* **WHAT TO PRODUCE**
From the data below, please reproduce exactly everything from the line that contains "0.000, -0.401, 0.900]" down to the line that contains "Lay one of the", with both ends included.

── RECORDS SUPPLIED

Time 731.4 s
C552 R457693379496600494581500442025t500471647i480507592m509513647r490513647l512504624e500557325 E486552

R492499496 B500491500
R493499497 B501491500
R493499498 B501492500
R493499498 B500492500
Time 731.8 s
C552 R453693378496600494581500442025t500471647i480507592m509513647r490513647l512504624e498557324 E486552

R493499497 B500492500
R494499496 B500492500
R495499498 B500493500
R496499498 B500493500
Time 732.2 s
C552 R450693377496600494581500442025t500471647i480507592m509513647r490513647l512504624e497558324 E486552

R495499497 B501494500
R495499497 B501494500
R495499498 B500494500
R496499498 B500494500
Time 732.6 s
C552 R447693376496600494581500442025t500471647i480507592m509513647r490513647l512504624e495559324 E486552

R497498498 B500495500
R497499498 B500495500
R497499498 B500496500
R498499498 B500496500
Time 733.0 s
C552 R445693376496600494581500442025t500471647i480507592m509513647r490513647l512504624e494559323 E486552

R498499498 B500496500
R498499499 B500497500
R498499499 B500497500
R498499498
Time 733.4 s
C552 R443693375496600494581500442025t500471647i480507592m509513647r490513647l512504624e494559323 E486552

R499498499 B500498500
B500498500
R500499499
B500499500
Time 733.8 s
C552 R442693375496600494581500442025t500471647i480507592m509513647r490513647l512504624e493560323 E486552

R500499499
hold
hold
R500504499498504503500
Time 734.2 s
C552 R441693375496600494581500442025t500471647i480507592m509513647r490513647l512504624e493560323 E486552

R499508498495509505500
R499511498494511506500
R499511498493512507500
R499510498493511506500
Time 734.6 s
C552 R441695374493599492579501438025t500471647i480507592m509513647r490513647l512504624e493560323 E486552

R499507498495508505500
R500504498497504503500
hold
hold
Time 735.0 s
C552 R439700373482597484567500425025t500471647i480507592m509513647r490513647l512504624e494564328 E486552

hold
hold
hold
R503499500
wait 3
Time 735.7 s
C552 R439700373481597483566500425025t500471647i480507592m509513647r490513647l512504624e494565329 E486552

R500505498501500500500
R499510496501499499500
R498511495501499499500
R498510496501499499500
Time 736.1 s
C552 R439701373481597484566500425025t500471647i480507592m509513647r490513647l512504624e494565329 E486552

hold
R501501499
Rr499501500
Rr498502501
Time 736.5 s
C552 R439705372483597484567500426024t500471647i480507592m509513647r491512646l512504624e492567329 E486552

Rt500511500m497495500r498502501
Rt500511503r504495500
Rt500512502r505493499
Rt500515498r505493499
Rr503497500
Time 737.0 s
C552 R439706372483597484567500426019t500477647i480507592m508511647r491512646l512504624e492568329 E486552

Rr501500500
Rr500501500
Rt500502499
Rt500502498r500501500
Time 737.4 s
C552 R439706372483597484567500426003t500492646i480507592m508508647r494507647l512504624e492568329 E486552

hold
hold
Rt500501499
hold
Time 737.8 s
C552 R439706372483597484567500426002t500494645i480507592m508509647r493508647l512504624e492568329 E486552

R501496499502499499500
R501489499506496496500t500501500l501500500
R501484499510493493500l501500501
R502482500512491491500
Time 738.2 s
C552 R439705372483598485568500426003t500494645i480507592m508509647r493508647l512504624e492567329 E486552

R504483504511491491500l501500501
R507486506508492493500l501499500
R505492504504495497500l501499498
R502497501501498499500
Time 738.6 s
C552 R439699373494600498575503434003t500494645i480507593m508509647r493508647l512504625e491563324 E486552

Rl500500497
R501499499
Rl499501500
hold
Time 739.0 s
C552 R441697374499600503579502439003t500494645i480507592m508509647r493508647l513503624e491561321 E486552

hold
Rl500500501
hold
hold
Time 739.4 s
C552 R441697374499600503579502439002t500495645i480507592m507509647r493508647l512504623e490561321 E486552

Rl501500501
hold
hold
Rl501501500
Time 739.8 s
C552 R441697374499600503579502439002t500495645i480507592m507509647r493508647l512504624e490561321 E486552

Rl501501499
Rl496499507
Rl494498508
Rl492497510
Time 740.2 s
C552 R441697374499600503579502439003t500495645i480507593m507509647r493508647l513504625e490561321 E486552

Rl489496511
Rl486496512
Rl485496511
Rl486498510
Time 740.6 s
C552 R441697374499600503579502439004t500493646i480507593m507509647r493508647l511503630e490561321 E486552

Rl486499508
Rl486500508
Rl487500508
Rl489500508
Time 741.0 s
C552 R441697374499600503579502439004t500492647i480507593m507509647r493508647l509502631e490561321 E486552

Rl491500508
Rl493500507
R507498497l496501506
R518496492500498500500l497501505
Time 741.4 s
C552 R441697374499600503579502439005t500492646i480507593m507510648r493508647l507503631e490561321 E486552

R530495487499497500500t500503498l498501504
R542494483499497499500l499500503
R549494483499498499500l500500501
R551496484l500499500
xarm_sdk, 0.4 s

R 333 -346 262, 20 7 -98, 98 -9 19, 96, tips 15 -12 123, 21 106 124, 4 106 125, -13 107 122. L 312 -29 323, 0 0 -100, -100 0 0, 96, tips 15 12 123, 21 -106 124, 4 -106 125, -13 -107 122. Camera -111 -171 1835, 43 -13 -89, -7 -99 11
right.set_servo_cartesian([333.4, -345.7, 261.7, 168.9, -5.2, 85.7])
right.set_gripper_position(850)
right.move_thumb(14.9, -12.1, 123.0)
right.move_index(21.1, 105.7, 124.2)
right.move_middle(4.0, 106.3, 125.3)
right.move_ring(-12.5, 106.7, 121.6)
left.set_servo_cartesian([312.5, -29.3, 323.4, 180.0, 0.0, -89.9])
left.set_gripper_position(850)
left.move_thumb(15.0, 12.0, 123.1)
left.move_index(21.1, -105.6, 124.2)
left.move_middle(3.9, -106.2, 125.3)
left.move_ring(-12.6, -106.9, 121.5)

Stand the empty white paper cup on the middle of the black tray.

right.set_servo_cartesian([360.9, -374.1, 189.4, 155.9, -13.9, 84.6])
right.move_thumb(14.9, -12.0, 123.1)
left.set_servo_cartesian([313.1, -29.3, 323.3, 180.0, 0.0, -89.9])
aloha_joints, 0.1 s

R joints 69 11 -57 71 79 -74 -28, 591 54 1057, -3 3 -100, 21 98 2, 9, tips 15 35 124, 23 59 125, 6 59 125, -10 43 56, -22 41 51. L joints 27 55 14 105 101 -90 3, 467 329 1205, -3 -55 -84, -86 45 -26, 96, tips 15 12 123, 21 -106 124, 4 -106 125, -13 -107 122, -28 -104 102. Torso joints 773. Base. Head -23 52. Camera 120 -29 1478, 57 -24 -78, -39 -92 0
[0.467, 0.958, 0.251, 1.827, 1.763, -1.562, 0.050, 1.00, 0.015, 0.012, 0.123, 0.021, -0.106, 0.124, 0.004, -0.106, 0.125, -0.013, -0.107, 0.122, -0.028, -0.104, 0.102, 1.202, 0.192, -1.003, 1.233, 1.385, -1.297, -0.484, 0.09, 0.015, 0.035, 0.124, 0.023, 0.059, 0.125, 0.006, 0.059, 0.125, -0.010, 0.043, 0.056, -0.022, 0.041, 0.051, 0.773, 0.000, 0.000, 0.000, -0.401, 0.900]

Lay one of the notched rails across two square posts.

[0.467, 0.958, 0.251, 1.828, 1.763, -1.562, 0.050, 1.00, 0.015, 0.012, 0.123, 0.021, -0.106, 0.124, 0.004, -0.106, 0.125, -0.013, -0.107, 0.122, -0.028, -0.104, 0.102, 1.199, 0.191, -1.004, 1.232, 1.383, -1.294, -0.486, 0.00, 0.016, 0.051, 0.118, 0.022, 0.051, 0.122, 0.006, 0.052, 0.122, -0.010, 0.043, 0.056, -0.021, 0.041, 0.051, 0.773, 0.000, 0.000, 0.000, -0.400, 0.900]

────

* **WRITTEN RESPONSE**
[0.467, 0.958, 0.251, 1.827, 1.763, -1.562, 0.050, 1.00, 0.015, 0.012, 0.123, 0.021, -0.106, 0.124, 0.004, -0.106, 0.125, -0.013, -0.107, 0.122, -0.028, -0.104, 0.102, 1.202, 0.192, -1.003, 1.233, 1.385, -1.297, -0.484, 0.09, 0.015, 0.035, 0.124, 0.023, 0.059, 0.125, 0.006, 0.059, 0.125, -0.010, 0.043, 0.056, -0.022, 0.041, 0.051, 0.773, 0.000, 0.000, 0.000, -0.401, 0.900]

Lay one of the notched rails across two square posts.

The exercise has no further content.